张晓峰 徐寿福 陈晶萍
(1.山东大学管理学院,山东 济南 250100;2.上海对外经贸大学金融管理学院,上海 201620)
当前我国资本市场中,管理层利益与公司股价的联系正逐步加强。一方面,股改后我国资本市场开始倡导市值管理,上市公司市值的意义和作用得到了空前提升,市值成为上市公司经营好坏的综合体现和资本的新标杆(施光耀等,2008)[23],继而成为考核管理层能力的重要指标。
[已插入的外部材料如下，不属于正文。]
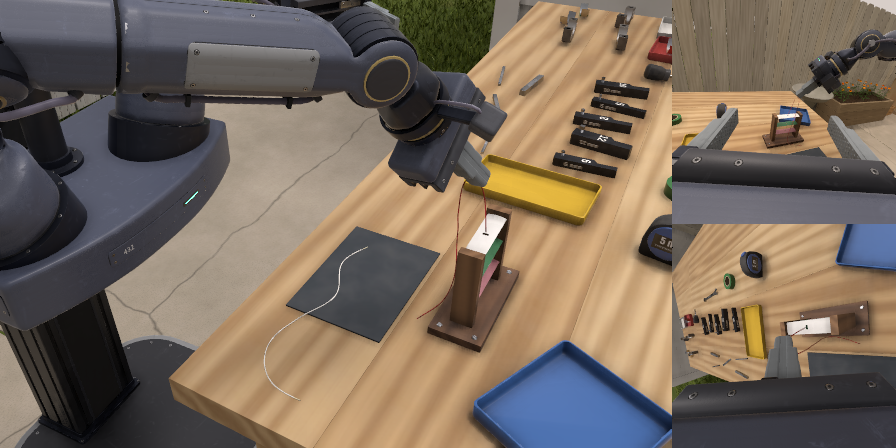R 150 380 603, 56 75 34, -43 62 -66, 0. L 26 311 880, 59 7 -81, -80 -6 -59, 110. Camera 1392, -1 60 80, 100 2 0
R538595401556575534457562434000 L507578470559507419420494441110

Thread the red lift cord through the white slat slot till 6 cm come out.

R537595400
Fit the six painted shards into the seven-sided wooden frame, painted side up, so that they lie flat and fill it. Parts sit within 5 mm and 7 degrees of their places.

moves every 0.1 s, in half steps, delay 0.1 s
另一方面,继2005年底我国《上市公司股权激励管理办法(试行)》颁布后,股权激励逐渐受到上市公司青睐,众多上市公司股权激励计划的实施大幅增加了管理层薪酬结构中权益收益的比重,强化了管理层利益与上市公司股价间的联系。高市值或高股价能够帮助管理层更易于达到考核要求,或获得更多与股权相关的薪酬收益,甚至能够提升管理层在经理人市场中的声誉等。因此,理性的管理者具有维持或抬高股票价格的强烈动机。已有许多文献发现,在非有效的市场中,理性的管理者会利用投资迎合由投资者非理性所产生的股票错误定价,继而最大化短期股价,产生管理层迎合行为(Polk and Sapienza, 2009)[13]。
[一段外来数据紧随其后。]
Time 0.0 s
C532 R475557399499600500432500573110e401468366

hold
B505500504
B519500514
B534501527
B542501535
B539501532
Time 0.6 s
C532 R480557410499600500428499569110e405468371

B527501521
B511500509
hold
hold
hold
R&D投资作为公司投资的重要组成部分,由于具有高风险、高不确定性、高信息不对称、高估值主观性等特点,在投机性较强的股市环境中极易被误定价(肖虹和曲晓辉, 2012)[25]。因此有研究发现,当公司股价被高估时,管理层会利用R&D投资迎合股票错误定价(Dong et al.,2016)[8]。然而,管理层无论采用何种公司政策,必然受制于其意愿及控制和配置公司资源的能力,由此,管理层权力理应会对管理者迎合股票错误定价的R&D投资决策产生影响。本文以我国上市公司R&D投资作为研究对象,试图考察我国上市公司管理层是否会使用R&D投资迎合市场中投资者非理性导致的股票错误定价,以及这种迎合行为是否会受到管理层权力的影响。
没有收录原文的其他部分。